Using Slack for Jobs-to-Be-Done (JTBD)
De facto standard for workplace communication — most PMs will use Slack daily, and it appears constantly in job descriptions. When combined with Jobs-to-Be-Done (JTBD), this makes Slack a strong candidate for teams who want a structured, repeatable workflow without sacrificing flexibility. Jobs-to-Be-Done (JTBD) works best in Slack when you leverage its core workflow features to implement the framework's key practices directly in the tool your team already lives in.
JTBD frames product decisions around the functional, emotional, and social "jobs" customers hire a product to accomplish.
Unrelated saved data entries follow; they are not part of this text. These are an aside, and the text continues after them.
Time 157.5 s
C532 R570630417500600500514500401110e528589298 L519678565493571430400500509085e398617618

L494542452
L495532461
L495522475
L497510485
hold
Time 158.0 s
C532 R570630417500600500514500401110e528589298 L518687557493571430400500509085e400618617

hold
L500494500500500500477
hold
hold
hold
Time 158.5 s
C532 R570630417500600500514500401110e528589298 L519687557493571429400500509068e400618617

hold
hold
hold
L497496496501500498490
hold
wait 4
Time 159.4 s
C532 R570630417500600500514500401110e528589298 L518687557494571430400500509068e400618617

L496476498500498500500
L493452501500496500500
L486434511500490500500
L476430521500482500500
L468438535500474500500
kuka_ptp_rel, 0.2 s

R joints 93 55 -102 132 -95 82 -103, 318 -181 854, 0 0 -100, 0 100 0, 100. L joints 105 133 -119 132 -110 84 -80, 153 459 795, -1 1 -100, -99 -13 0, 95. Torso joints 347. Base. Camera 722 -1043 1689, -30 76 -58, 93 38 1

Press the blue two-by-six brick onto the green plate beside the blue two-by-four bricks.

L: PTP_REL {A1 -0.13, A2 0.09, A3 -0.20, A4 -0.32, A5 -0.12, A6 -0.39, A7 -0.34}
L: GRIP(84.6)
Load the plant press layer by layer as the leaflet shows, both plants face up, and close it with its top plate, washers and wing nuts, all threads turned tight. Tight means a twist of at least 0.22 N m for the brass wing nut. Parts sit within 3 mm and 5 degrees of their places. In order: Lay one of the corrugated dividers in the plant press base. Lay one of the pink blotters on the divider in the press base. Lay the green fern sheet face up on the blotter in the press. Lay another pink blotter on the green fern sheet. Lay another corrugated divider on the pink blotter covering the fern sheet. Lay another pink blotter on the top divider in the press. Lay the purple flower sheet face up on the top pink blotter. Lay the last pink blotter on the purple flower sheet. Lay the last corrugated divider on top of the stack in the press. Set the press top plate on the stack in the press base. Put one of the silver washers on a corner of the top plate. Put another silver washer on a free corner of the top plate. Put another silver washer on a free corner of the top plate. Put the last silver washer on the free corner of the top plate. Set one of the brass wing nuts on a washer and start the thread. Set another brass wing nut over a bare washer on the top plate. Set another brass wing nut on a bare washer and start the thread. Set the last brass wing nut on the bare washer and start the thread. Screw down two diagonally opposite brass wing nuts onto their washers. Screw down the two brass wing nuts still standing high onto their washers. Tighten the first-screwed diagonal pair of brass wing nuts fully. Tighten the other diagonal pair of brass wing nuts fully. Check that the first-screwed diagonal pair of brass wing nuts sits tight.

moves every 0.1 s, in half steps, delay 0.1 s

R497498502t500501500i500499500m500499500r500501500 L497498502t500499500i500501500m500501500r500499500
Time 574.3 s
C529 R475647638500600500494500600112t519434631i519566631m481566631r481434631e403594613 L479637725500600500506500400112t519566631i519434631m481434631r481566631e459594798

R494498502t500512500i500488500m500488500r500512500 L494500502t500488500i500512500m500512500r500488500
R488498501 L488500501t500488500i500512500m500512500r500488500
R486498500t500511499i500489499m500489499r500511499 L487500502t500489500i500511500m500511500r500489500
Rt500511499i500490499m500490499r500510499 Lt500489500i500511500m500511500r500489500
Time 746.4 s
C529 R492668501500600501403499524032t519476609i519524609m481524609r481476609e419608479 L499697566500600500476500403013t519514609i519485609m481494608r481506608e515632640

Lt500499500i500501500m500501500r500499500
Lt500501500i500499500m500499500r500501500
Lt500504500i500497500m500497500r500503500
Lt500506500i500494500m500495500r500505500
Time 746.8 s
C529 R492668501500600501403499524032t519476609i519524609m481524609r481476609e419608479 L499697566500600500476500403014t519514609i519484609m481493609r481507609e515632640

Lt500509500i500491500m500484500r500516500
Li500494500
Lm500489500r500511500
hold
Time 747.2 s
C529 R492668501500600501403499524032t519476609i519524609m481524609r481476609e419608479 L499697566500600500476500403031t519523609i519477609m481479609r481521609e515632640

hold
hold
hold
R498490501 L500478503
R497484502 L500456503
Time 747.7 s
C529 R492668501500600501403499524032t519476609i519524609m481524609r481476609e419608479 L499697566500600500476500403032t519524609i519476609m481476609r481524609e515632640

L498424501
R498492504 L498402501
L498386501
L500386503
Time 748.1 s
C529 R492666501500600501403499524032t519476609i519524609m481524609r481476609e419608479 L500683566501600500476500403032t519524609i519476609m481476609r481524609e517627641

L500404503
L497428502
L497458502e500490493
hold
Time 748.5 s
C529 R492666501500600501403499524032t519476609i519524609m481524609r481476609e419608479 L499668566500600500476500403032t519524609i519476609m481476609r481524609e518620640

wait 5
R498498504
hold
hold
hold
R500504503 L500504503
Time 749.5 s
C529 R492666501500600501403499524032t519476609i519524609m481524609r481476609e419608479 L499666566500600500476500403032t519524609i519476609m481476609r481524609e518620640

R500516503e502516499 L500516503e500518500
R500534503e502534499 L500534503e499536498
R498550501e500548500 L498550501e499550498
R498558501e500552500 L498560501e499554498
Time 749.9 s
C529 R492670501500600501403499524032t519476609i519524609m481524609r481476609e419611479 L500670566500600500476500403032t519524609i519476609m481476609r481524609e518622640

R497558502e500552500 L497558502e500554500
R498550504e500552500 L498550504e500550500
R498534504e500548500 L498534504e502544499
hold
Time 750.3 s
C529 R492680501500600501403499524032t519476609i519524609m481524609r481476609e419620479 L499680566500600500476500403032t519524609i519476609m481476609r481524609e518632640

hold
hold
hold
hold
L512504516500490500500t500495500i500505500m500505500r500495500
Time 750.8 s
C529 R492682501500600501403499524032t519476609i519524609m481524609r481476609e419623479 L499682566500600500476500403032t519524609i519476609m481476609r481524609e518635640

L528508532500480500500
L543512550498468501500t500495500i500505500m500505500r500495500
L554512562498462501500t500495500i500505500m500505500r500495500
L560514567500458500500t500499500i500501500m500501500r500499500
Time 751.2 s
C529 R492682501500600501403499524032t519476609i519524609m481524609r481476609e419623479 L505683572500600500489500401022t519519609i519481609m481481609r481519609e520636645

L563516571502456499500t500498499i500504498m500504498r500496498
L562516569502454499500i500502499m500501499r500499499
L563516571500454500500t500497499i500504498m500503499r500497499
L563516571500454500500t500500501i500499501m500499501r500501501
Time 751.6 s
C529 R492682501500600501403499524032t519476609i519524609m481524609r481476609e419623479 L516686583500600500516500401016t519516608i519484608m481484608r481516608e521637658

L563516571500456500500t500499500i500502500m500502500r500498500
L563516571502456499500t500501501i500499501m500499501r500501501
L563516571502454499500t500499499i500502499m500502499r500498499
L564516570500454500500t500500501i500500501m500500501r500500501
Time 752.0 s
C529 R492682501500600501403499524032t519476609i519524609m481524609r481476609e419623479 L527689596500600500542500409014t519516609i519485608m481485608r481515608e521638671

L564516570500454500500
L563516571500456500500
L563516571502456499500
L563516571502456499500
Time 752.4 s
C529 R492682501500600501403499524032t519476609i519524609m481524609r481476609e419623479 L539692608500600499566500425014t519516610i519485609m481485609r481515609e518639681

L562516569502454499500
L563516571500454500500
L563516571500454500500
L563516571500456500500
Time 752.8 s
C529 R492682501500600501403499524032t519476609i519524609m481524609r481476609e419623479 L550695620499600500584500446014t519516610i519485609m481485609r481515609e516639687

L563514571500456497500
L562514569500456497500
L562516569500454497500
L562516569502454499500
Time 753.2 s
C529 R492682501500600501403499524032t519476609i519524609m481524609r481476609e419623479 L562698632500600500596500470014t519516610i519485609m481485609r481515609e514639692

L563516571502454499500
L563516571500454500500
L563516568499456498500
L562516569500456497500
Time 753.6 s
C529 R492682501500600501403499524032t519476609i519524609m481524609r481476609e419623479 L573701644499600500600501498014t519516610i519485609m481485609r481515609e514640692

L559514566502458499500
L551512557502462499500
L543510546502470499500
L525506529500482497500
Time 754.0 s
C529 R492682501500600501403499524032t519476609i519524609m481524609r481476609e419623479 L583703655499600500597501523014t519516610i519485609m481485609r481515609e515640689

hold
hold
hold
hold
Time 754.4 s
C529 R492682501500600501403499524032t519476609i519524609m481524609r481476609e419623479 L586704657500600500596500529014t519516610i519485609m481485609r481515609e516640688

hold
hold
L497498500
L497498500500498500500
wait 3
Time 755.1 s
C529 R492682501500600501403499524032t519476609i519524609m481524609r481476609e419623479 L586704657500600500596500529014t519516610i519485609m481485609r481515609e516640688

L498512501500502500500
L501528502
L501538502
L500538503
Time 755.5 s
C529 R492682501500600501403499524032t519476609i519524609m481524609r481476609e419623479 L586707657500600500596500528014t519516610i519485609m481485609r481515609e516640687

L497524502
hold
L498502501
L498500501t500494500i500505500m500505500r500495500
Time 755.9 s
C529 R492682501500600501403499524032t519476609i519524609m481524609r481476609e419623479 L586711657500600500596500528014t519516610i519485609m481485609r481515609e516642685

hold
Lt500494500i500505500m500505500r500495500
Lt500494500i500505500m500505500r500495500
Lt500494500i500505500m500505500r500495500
Discovery focuses on the job, not the demographic.
How to set up Jobs-to-Be-Done (JTBD) in Slack
Create a JTBD research repository
Create a project in Slack named "JTBD Research". Each card represents one interview or research session. Use labels for: Job Executor, Job Category (Functional/Emotional/Social), and Outcome Importance (High/Medium).
Define and map Job Stories
In Slack, create a dedicated space for Job Stories using the format: "When [situation], I want to [motivation], so I can [expected outcome]." These replace user stories in a JTBD workflow. Use a numbered priority in the task title to reflect opportunity score.
Map outcomes to product features
In the backlog, tag each user story or initiative with the parent Job Story it addresses. If an item doesn't connect to a validated job, add a "Needs JTBD Validation" label before it enters sprint planning.
Create a competition map
In Slack, create a simple table or board representing the jobs your product handles and the competing solutions (including non-consumption and workarounds). Use card descriptions to document how each competing solution serves each job and where your product's opening is.
Which Slack features matter for Jobs-to-Be-Done (JTBD)
Slack has 0 of 2 core Jobs-to-Be-Done (JTBD) features natively.